## Introduction to Enthalpy

The heat of the reaction is the amount of heat emitted or absorbed in a reaction. Heat changes for various reactions may also be referred to as standard enthalpy changes because enthalpy is the amount of heat evolved or absorbed at constant temperature and pressure. The heat change during a chemical reaction is determined by the amount of substance (number of moles) that has reacted. Other enthalpy changes discussed here include enthalpy of formation and enthalpy of combustion.

## Standard Enthalpy of Combustion

The enthalpy change (or heat change) when 1 mole of a substance is completely burnt in excess of oxygen or air is called enthalpy of Combustion or standard enthalpy of combustion or standard heat of combustion.

It is generally denoted by $\Delta H_c$. examples of combustion reactions are:

(i) Combustion of Carbon:

$\mathrm{C}(\mathrm{s})+\mathrm{O}_{2}(\mathrm{~g}) \rightarrow \mathrm{CO}_{2}(\mathrm{~g}) \quad ; \Delta \mathrm{H}_{\mathrm{c}}=-393.5 \mathrm{~kJ}$

(ii) Combustion of Methane:

$\mathrm{CH}_{4}(\mathrm{~g})+2 \mathrm{O}_{2}(\mathrm{~g}) \rightarrow \mathrm{CO}_{2}(\mathrm{~g})+2 \mathrm{H}_{2} \mathrm{O}(\mathrm{l}) \quad \Delta \mathrm{H}_{\mathrm{c}}=-890.3 \mathrm{~kJ}$

(iii) Combustion of Benzene:

$C_{6} H_{6}(l)+\frac{15}{2} O_{2}(g) \rightarrow 6 \mathrm{CO}_{2}+3 \mathrm{H}_{2} \mathrm{O} \quad \Delta \mathrm{H}_{\mathrm{C}}=-3268 \mathrm{~kJ}$

It may be noted that the enthalpy of combustion $\Delta H_c$ is always negative because combustion reactions are always exothermic and heat evolves during combustion. Enthalpy of combustion of some common fuels are :

The Calorific Value of Some Common Fuels

## Enthalpy of Formation

Enthalpy of formation$\Delta H_f$ refers to the enthalpy change (or heat change) that occurs when one mole of a substance is formed from its elements in their most stable forms.

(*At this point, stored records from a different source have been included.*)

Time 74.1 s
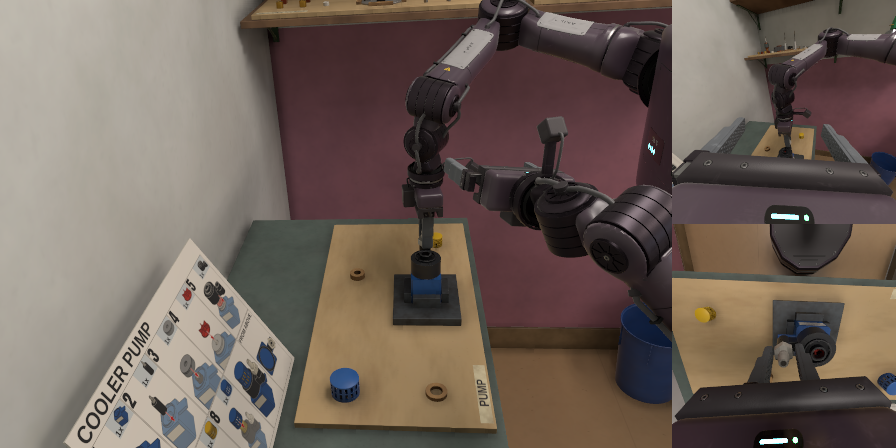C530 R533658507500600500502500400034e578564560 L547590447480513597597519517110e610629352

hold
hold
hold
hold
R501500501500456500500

The subscript 'f' indicates that one mole of the compound has been formed from its elements in their most stable aggregation states. some examples:

$\begin{align} &\mathrm{C}_{(\mathrm{s})}+\mathrm{O}_{2(\mathrm{~g})} \rightarrow \mathrm{CO} ; \Delta \mathrm{H}_{\mathrm{f}}=-393.5 \mathrm{~kJ} \\ &\mathrm{C}_{(\mathrm{s})}+2 \mathrm{H}_{2(\mathrm{~g})} \rightarrow \mathrm{CH}_{4 ;} \Delta \mathrm{H}_{\mathrm{f}}=-74.8 \mathrm{~kJ} \end{align}$

$\begin{align} &\mathrm{Hg}_{(\mathrm{g})}+\mathrm{Cl}_{(\mathrm{g})} \rightarrow \mathrm{HgCl}_{2(\mathrm{~g})} ; \Delta \mathrm{H}_{\mathrm{f}}=-224.3 \mathrm{~kJ} \\ &\mathrm{C}_{(\mathrm{s})}+2 \mathrm{H}_{2(\mathrm{~g})}+\frac{1}{2} \mathrm{O}_{2(\mathrm{~g})} \rightarrow \mathrm{CH}_{3} \mathrm{OH}(\mathrm{l}) ; \Delta \mathrm{H}_{\mathrm{f}}=-239.9 \mathrm{~kJ} \end{align}$

Because of the definition, the equation for enthalpy of formation should always be written for one mole of the substance to be formed. If we need the coefficients 2, 3,4,5... Etc., in the equation for balancing, then $\Delta \mathrm{H}_{\mathrm{f}}$ values should also be multiplied by the same number. For example, the enthalpy of NH3 formation can be written as:

$\dfrac{l}{2} N_{2(g)}+\dfrac{3}{2} H_{2}(8) \rightleftarrows \mathrm{NH}_{3}(g)\quad \Delta_{f} H=-46.1 \mathrm{~kJ}$

However, if we want to get rid of fractions as $\dfrac{1}{2}$ and $\dfrac{3}{2}$. We may write

$\mathrm{N}_{2}+3 \mathrm{H}_{2} \rightarrow 2 \mathrm{NH}_{3}$

But, this corresponds to the formation of 2 moles NH3 and $\Delta H$ will be ā 92.2 kJ

The enthalpy of formation corresponds to the formation of a compound from its constituent elements.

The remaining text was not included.